Il aura fallu quinze ans au directeur du Centre culturel suisse de Paris, Daniel Jeannet, pour convaincre Philippe Jaccottet de dire en public une série de poèmes. Persévérance récompensée: vendredi, forçant sa réserve, le poète de Grignan est venu. Son passage à Poussepin coïncidait avec l'exposition d'une série de dessins et d'aquarelles de sa femme, Anne-Marie Jaccottet. Moment attendu, puisque, aux quelques dizaines de places de la salle du centre, il a fallu rajouter des centaines de chaises, installer des écrans, et refuser de nombreuses demandes. Comme au théâtre de Molière, on avait installé des sièges sur la scène, et comme dans telle fresque de Tiepolo, des spectateurs étaient penchés aux petites fenêtres de l'étage.

Pendant une heure et quart, en silence, le charme a opéré. Ouvrant le propos sur les vers inquiets du Leopardi de Genet au pied du Vésuve et du Baudelaire le plus noir, Jaccottet, comme pour conjurer le pire par un émerveillement encore possible du monde, est passé d'Airs, petits textes de saisons – poèmes de nuit, d'oiseaux, d'arbres – à la prose du si beau Col de Larche, cheminement le long d'un torrent dont le poète corrige à mesure ce qu'il cherche à dire de ces eaux:

Torrent: ce qui brûle.

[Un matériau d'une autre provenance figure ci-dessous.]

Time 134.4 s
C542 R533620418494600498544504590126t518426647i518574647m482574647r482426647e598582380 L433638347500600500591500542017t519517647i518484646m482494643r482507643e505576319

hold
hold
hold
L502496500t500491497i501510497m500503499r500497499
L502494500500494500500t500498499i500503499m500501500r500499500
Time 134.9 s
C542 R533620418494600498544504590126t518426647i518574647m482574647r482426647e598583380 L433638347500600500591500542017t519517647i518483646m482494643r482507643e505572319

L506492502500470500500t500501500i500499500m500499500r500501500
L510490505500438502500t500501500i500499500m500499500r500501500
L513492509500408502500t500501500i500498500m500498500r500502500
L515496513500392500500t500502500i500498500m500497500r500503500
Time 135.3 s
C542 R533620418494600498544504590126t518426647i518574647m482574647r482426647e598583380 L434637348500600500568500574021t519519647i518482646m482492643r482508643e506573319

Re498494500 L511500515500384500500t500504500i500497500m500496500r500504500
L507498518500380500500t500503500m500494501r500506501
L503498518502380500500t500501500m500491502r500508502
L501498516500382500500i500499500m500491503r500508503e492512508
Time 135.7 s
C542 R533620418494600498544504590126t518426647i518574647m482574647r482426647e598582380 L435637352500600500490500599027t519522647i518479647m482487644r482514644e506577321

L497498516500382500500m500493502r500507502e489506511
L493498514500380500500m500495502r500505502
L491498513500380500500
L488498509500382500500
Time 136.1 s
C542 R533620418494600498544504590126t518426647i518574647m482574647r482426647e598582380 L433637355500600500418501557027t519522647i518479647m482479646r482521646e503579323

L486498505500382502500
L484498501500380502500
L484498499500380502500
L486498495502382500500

Comme si la chose la plus fraîche pouvait être une flamme, un instant, entre deux mondes.

La lecture s'achevait sur des extraits de Pensées sous les nuages, inspirés de la musique de Purcell, chantée par James Bowman:

Ecoute: comment se peut-il que notre voix troublée se mêle ainsi aux étoiles? Il lui a fait gravir le ciel sur des degrés de verre.

La soirée coïncidait avec la sortie d'un volume offert au poète et au traducteur. Quatorzième volume du Temps qu'il fait, il réunit des textes d'écrivains (André du Bouchet, Anne Perrier, Maurice Chappaz, Paul de Roux…), des dessins (Palezieux, A.-M. Jaccottet, Nader Assar), des photos (Lorand Gaspar), des études d'universitaires et une bibliographie.

Ces derniers mois, Jaccottet aura eu un autre public: celui du métro. Affichés avec des textes d'autres poètes dans le métro, quelques vers de Pensées sous les nuages ont fait accourir, nous rapporte un libraire, de nombreux lecteurs, venus chercher tout le recueil.

La plupart des œuvres de Jaccottet sont publiées chez Gallimard.